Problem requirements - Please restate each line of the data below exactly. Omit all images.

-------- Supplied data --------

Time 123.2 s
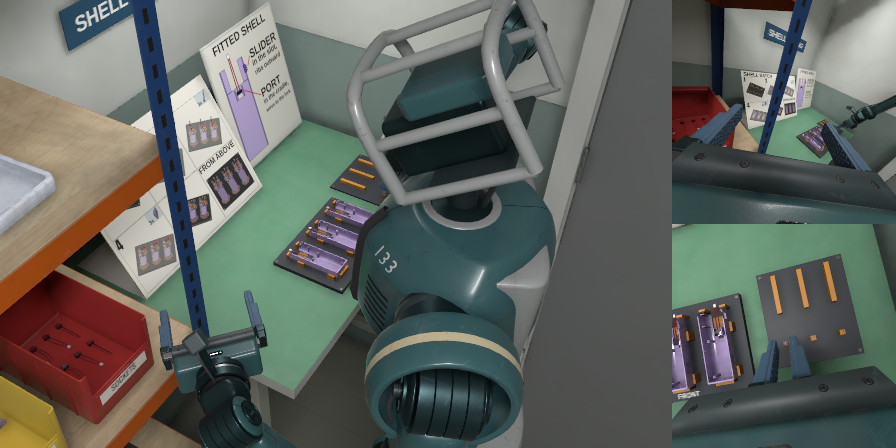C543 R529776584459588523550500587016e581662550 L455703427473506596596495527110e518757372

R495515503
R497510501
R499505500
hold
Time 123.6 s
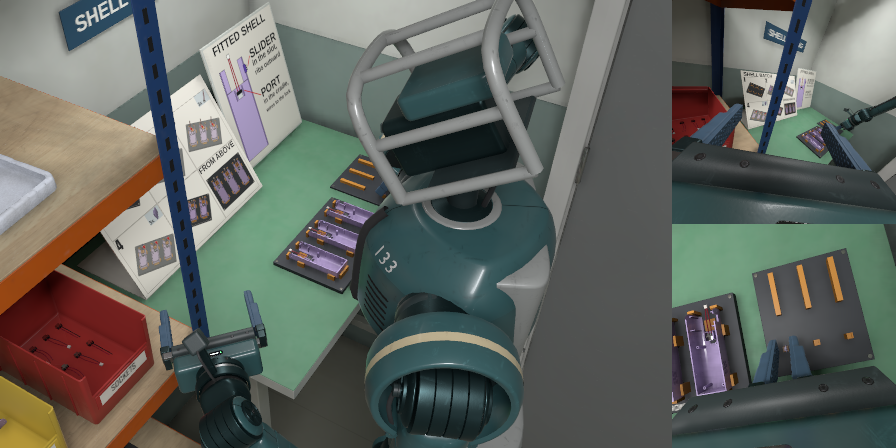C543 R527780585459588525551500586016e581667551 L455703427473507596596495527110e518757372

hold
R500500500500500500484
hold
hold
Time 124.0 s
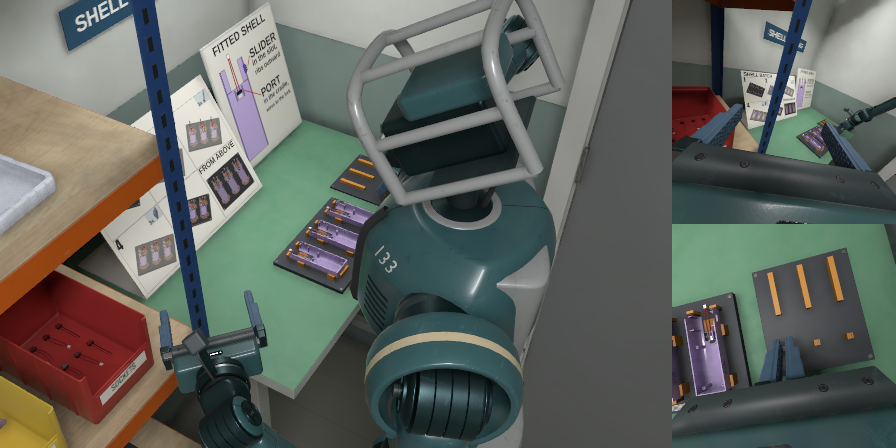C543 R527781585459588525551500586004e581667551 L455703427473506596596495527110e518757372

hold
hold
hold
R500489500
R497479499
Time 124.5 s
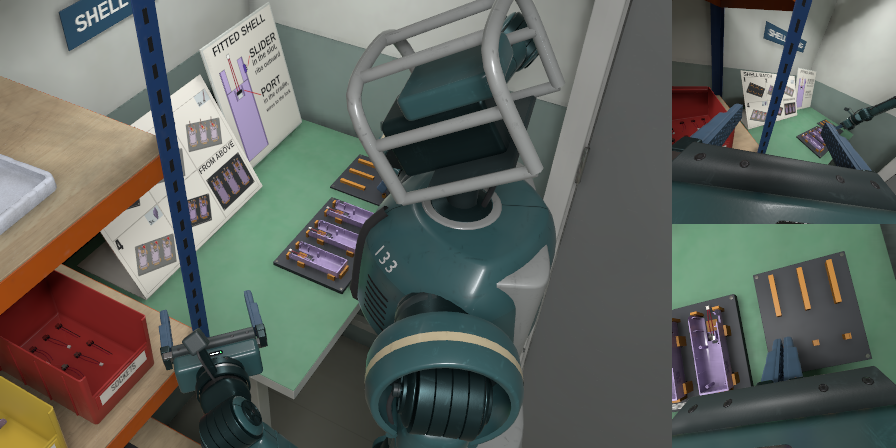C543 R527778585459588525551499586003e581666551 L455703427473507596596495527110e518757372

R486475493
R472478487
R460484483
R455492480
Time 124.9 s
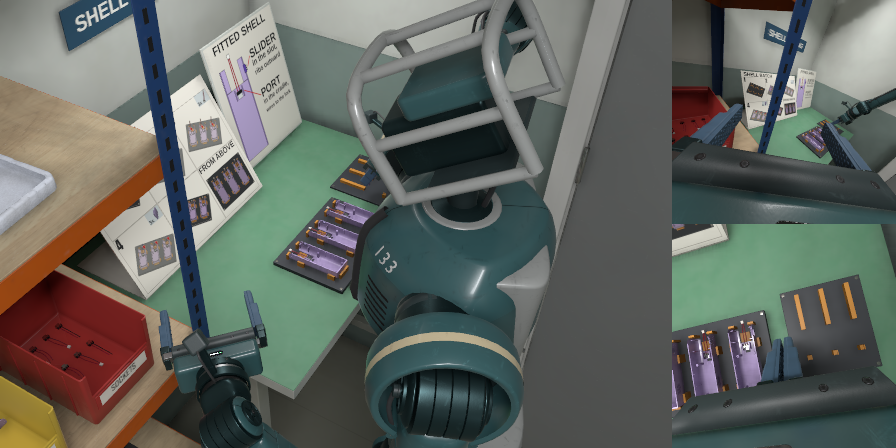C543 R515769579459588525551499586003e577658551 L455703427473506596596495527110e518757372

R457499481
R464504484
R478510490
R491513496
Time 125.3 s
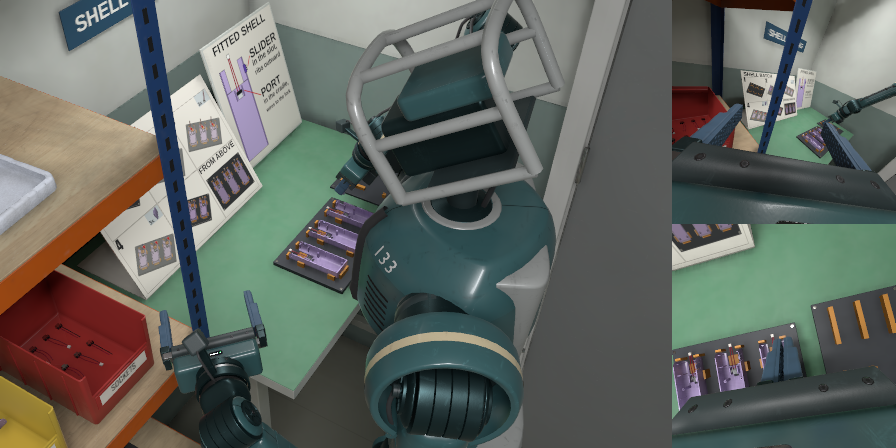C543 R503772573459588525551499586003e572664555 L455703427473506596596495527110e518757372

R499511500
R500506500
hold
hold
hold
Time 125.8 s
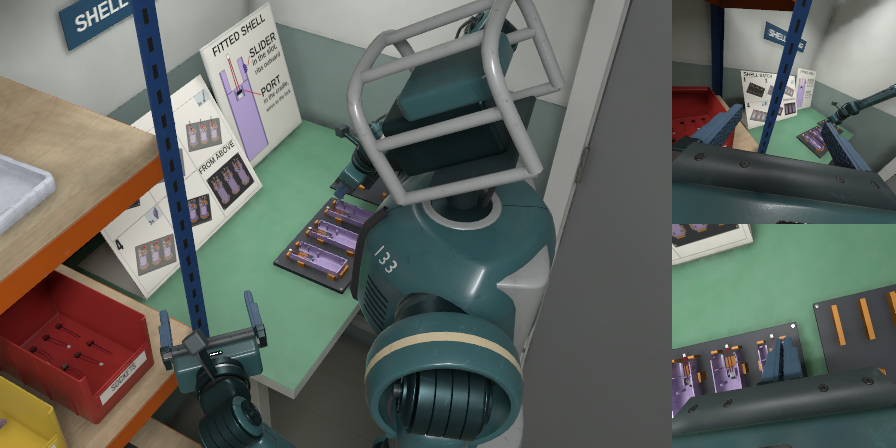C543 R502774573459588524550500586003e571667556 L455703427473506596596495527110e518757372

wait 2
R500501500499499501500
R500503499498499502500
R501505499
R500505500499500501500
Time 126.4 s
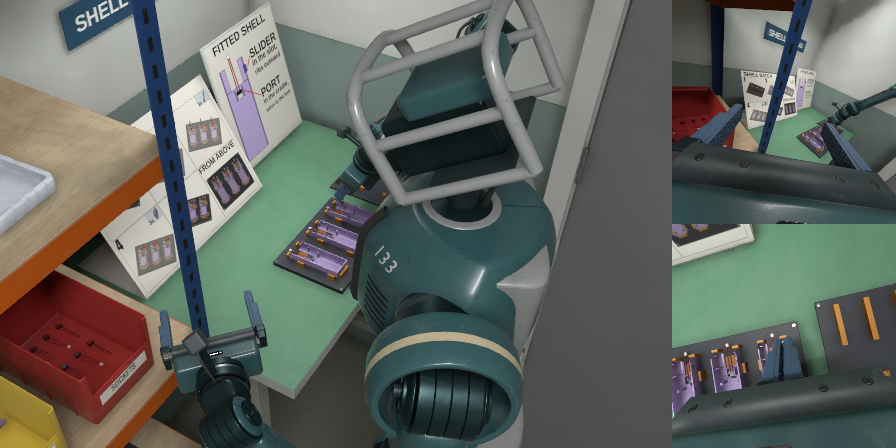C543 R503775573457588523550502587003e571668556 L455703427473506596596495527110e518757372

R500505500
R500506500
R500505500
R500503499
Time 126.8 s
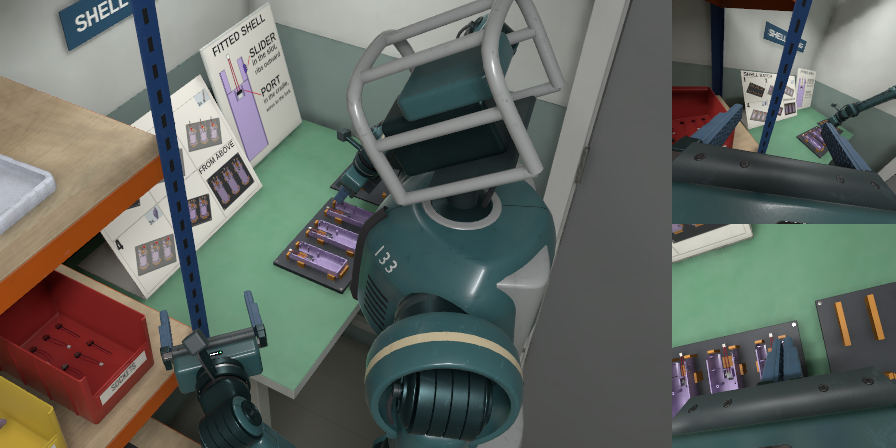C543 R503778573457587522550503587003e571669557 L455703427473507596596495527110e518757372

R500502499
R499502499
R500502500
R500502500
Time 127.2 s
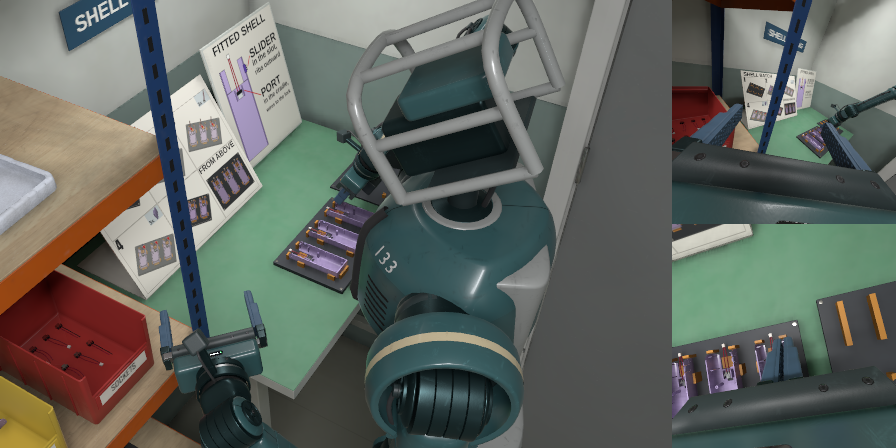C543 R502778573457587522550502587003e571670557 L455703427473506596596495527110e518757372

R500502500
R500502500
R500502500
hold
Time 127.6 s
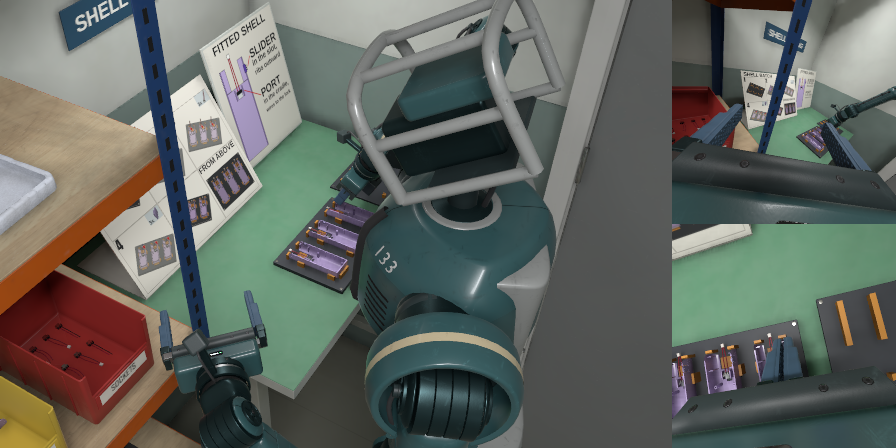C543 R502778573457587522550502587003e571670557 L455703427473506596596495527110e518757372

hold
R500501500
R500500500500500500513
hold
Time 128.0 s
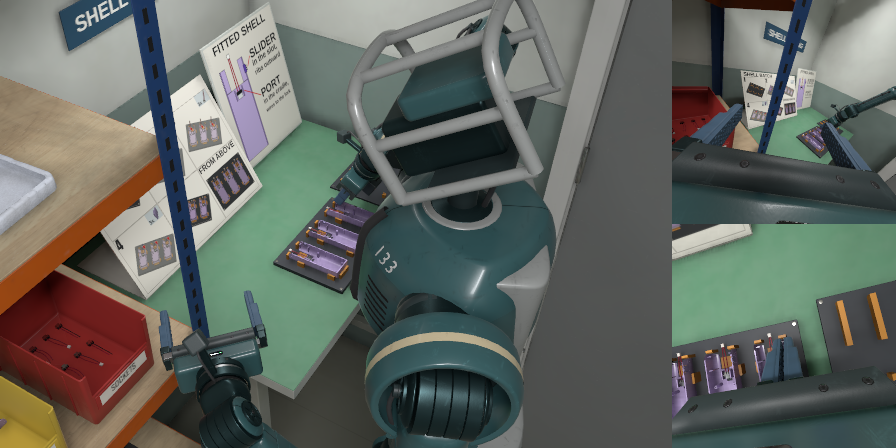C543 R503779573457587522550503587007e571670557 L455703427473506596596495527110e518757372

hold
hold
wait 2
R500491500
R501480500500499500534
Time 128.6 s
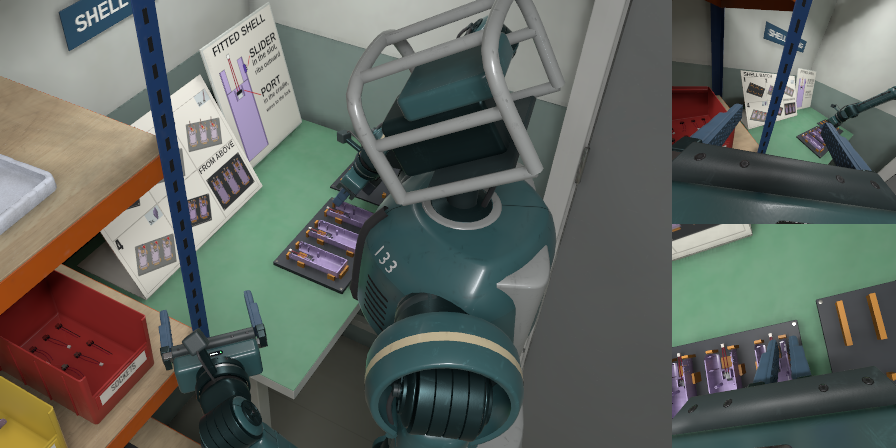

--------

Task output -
Time 123.2 s
C543 R529776584459588523550500587016e581662550 L455703427473506596596495527110e518757372

R495515503
R497510501
R499505500
hold
Time 123.6 s
C543 R527780585459588525551500586016e581667551 L455703427473507596596495527110e518757372

hold
R500500500500500500484
hold
hold
Time 124.0 s
C543 R527781585459588525551500586004e581667551 L455703427473506596596495527110e518757372

hold
hold
hold
R500489500
R497479499
Time 124.5 s
C543 R527778585459588525551499586003e581666551 L455703427473507596596495527110e518757372

R486475493
R472478487
R460484483
R455492480
Time 124.9 s
C543 R515769579459588525551499586003e577658551 L455703427473506596596495527110e518757372

R457499481
R464504484
R478510490
R491513496
Time 125.3 s
C543 R503772573459588525551499586003e572664555 L455703427473506596596495527110e518757372

R499511500
R500506500
hold
hold
hold
Time 125.8 s
C543 R502774573459588524550500586003e571667556 L455703427473506596596495527110e518757372

wait 2
R500501500499499501500
R500503499498499502500
R501505499
R500505500499500501500
Time 126.4 s
C543 R503775573457588523550502587003e571668556 L455703427473506596596495527110e518757372

R500505500
R500506500
R500505500
R500503499
Time 126.8 s
C543 R503778573457587522550503587003e571669557 L455703427473507596596495527110e518757372

R500502499
R499502499
R500502500
R500502500
Time 127.2 s
C543 R502778573457587522550502587003e571670557 L455703427473506596596495527110e518757372

R500502500
R500502500
R500502500
hold
Time 127.6 s
C543 R502778573457587522550502587003e571670557 L455703427473506596596495527110e518757372

hold
R500501500
R500500500500500500513
hold
Time 128.0 s
C543 R503779573457587522550503587007e571670557 L455703427473506596596495527110e518757372

hold
hold
wait 2
R500491500
R501480500500499500534
Time 128.6 s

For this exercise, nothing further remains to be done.